Greece might be facing the worst financial crisis in history. In ekathimerini we read: "The Greek economy shrank 6.8 percent in 2011, leaving the level of output an estimated 16 percent below its pre-crisis peak. Unemployment has soared to more than 20 percent from 7.7 percent in 2008. Argentina suffered a 20 percent peak-to-trough drop in output as it defaulted on its debts in 2001, while Latvia's economy contracted by 24 percent because of the 2008 global financial crisis. With more belt-tightening in store in return for a proposed 130 billion euro ($172 billion) international bailout, Athens is on course to join their ranks, and possibly overtake them, said Uri Dadush, an economist with the Carnegie Endowment in Washington, a think tank. 'On the current path – which is not sustainable in my view – we may very well see Greek GDP go down 25-30 percent, which would be historically unprecedented. It's a disastrous crisis for them,' Dadush, a former senior World Bank official, said."

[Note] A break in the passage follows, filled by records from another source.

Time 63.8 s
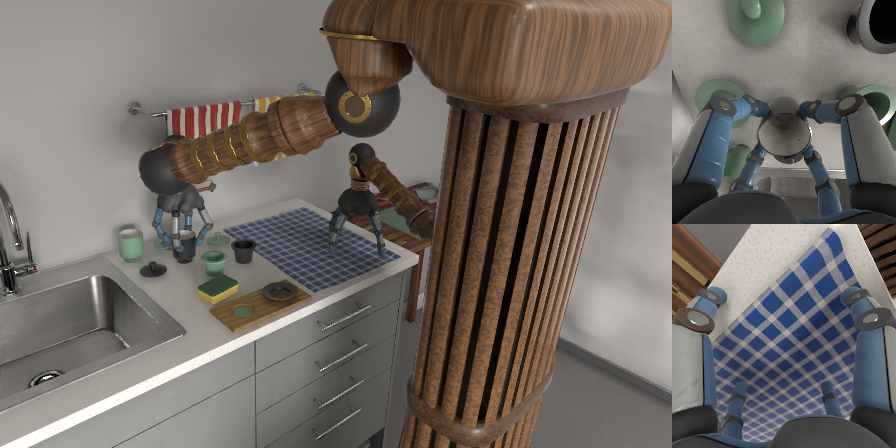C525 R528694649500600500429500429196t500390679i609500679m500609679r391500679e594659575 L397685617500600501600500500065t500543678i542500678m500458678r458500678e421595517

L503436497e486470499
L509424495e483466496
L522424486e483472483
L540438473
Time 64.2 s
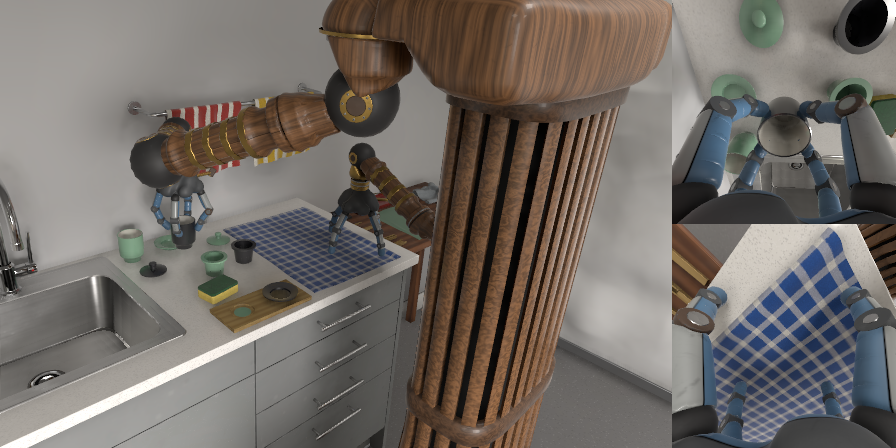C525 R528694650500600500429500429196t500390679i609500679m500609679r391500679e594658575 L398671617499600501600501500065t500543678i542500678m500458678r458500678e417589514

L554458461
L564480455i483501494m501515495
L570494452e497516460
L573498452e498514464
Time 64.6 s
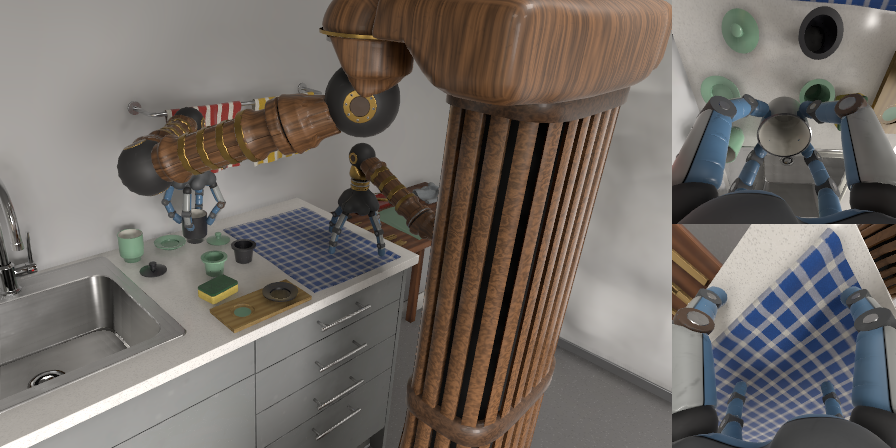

Greece has entered its fifth straight year of recession. Russell Shorto in the New York Times paints a grim picture of life there. "By many indicators, Greece is devolving into something unprecedented in modern Western experience. A quarter of all Greek companies have gone out of business since 2009, and half of all small businesses in the country say they are unable to meet payroll. The suicide rate increased by 40 percent in the first half of 2011. A barter economy has sprung up, as people try to work around a broken financial system. Nearly half the population under 25 is unemployed. Last September, organizers of a government-sponsored seminar on emigrating to Australia, an event that drew 42 people a year earlier, were overwhelmed when 12,000 people signed up. Greek bankers told me that people had taken about one-third of their money out of their accounts; many, it seems, were keeping what savings they had under their beds or buried in their backyards. One banker, part of whose job these days is persuading people to keep their money in the bank, said to me, 'Who would trust a Greek bank?' "
So how do we fix it? In a blog entry the other day, I said a Greek default would be best because there is no way they will be able to pay back the debt with the economy stuck in recession, and the government there not getting enough money to reduce the debt. Russia defaulted in 1998, and the world didn't come to an end.
Researcher Oliver Marc Hartwich says pretty much the same thing. "Realistically, Greece can only be saved if two things come together. First, Greece must default on most of its debt. A default in homeopathic doses, which seems to be the EU preference for now, will not suffice. Second, to carry its remaining debt burden Greece needs economic growth, which the country cannot achieve as long as it remains in monetary union with countries like Germany. In the long term, Greece needs to raise its productivity substantially. In the short term, a depreciation of its new currency is the best way to boost its external competitiveness. This is why Greece must leave the eurozone as soon as possible."